There have been many extended discussions on the ethics of uploading along the lines of consciousness and self identity, colored by our evolved fears of most of the things that can kill us. These generally go nowhere, so I don't wish to repeat them. Human brains are programmed in such a way that they will be willing to give their property to powerful programs that simulate them and then turn themselves off. It is not good or bad. It is what it is.

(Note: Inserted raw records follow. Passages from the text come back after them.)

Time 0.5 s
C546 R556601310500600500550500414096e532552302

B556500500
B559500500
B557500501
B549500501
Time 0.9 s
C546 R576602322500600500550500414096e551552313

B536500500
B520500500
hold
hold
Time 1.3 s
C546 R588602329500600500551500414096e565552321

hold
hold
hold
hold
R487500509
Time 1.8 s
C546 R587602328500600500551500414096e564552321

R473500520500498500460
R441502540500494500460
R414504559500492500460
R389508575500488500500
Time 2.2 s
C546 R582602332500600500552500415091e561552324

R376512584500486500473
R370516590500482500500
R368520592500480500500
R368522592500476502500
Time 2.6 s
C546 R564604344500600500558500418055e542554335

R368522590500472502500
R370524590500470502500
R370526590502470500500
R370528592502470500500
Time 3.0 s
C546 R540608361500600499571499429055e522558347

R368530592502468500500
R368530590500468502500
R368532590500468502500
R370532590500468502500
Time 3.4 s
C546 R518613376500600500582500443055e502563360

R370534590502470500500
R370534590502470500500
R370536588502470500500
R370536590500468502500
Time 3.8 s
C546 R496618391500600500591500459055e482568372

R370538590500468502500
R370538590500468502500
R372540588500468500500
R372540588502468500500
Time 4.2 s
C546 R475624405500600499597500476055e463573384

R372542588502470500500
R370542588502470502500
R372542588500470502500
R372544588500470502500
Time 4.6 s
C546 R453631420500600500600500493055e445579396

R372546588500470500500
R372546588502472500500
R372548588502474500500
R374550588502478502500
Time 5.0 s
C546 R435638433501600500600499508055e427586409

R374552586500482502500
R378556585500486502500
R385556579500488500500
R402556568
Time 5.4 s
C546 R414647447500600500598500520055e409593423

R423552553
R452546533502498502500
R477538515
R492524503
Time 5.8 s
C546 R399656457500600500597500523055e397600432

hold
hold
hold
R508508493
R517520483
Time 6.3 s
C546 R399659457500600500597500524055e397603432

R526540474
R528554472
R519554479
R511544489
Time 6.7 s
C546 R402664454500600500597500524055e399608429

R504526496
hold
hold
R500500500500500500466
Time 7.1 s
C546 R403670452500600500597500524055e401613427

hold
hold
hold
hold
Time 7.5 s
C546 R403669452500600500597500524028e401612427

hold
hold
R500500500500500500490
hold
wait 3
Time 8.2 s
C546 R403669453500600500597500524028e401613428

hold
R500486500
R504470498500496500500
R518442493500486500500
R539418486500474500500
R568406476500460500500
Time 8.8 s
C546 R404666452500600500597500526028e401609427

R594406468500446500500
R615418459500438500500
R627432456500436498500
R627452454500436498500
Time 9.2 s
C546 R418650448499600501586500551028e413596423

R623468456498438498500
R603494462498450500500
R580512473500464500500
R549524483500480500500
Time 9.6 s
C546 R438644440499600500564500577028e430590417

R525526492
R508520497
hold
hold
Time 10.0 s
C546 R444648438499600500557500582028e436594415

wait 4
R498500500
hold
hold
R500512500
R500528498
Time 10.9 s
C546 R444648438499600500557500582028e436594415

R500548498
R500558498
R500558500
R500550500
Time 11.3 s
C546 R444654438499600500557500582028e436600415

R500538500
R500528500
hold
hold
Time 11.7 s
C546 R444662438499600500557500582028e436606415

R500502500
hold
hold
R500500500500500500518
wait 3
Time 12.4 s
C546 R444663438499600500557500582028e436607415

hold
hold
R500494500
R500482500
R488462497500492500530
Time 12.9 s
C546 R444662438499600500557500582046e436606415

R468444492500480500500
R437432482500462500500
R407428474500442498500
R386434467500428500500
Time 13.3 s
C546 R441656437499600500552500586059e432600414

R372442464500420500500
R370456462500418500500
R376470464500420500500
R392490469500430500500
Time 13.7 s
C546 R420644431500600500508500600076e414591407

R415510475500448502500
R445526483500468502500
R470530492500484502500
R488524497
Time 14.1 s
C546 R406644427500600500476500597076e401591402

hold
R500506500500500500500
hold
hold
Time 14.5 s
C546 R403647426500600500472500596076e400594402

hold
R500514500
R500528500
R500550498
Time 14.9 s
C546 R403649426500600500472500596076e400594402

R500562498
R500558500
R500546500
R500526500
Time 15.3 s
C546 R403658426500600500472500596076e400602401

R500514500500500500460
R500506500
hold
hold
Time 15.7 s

-- Matt Mahoney, email@example.com
----- Original Message ----
From: Kaj Sotala <firstname.lastname@example.org>
To: email@example.com; ExI chat list <firstname.lastname@example.org>
Sent: Sunday, July 12, 2009 4:17:04 PM
Subject: [sl4] Wanted - academic discussions of mind uploading
I'm playing around with the idea of doing a paper on the hive mind
aspect of an uploaded society (see
for my previous post on the topic), for which I need to do a survery
on the previous academic discussions on mind uploading. Both journal
articles and books are fine - also, if any of you happen to know of
any fictional works concerning uploading where the people involved
eventually develop into a hive mind, do mention them. (Note that I'm
specifically looking for hive minds that have developed from *human
uploads*. I'm not looking for AI hive minds, cyborg hive minds or hive
minds in general - I know that scifi has plenty of *those*.)
Here are the academic uploading articles which I'm already aware of
(which might also be a handy reference for anyone else interested in
Non-fiction about uploading in general:
Anders Sandberg & Nick Bostrom (2008): Whole Brain Emulation: A
Roadmap, Technical Report #2008-3. Future of Humanity Institute,
Oxford University. (An analysis of what is yet required for uploads.)
Robin Hanson (1994, 2008): If uploads come first - The crack of a
future dawn; Economics of the Singularity. (Hanson's classic must-read
papers on the economic consequences of uploads.)
Susan Schneider (2008): Future Minds: Transhumanism, Cognitive
Enhancement and the Nature of Persons. Neuroethics Publications.
(Critique of uploading on the grounds that an uploaded copy "would be
just a clone, not you", and seems to assume that this can just be
taken as granted. Groan.)
V. Astakhov (2008): Mind Uploading and Resurrection of Human
Consciousness. Place for Science? NeuroQuantology. (/Seems/ to discuss
some sort of theory for the actual upload process. I think. Not sure
if it's entirely serious, but at least I'm unable to follow it.)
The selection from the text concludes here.